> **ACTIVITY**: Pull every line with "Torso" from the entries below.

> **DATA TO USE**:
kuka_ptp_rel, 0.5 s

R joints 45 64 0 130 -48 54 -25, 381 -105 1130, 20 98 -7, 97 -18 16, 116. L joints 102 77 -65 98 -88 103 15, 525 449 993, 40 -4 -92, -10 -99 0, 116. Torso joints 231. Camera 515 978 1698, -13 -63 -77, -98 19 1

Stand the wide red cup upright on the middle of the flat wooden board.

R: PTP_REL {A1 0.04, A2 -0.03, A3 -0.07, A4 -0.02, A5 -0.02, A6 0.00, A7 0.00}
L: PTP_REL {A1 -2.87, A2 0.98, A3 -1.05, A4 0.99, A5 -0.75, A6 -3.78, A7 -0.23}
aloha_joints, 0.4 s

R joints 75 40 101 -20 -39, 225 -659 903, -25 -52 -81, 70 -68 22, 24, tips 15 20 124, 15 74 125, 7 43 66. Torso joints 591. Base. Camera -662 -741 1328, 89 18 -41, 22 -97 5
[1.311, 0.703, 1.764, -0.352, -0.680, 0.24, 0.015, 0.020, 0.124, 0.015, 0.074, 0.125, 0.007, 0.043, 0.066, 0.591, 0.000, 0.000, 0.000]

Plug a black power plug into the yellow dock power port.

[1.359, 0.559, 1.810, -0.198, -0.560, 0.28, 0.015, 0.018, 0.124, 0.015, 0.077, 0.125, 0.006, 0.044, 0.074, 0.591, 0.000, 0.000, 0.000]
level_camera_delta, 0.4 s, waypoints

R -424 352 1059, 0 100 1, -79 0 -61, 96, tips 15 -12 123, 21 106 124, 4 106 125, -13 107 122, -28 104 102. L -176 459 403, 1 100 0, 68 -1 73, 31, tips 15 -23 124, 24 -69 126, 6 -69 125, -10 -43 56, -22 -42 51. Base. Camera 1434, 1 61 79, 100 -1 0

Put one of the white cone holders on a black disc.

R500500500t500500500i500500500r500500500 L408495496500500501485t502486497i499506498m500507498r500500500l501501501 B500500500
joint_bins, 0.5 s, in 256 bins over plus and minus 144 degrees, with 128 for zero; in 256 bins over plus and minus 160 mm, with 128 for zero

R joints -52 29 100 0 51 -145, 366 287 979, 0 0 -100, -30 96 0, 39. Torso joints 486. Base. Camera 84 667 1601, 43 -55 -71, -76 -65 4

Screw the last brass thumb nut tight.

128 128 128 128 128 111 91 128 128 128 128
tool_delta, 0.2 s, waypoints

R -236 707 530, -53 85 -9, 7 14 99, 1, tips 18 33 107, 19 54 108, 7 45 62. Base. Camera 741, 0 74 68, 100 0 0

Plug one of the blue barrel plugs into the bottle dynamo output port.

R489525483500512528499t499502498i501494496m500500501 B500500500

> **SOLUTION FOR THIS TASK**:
R joints 45 64 0 130 -48 54 -25, 381 -105 1130, 20 98 -7, 97 -18 16, 116. L joints 102 77 -65 98 -88 103 15, 525 449 993, 40 -4 -92, -10 -99 0, 116. Torso joints 231. Camera 515 978 1698, -13 -63 -77, -98 19 1
R joints 75 40 101 -20 -39, 225 -659 903, -25 -52 -81, 70 -68 22, 24, tips 15 20 124, 15 74 125, 7 43 66. Torso joints 591. Base. Camera -662 -741 1328, 89 18 -41, 22 -97 5
R joints -52 29 100 0 51 -145, 366 287 979, 0 0 -100, -30 96 0, 39. Torso joints 486. Base. Camera 84 667 1601, 43 -55 -71, -76 -65 4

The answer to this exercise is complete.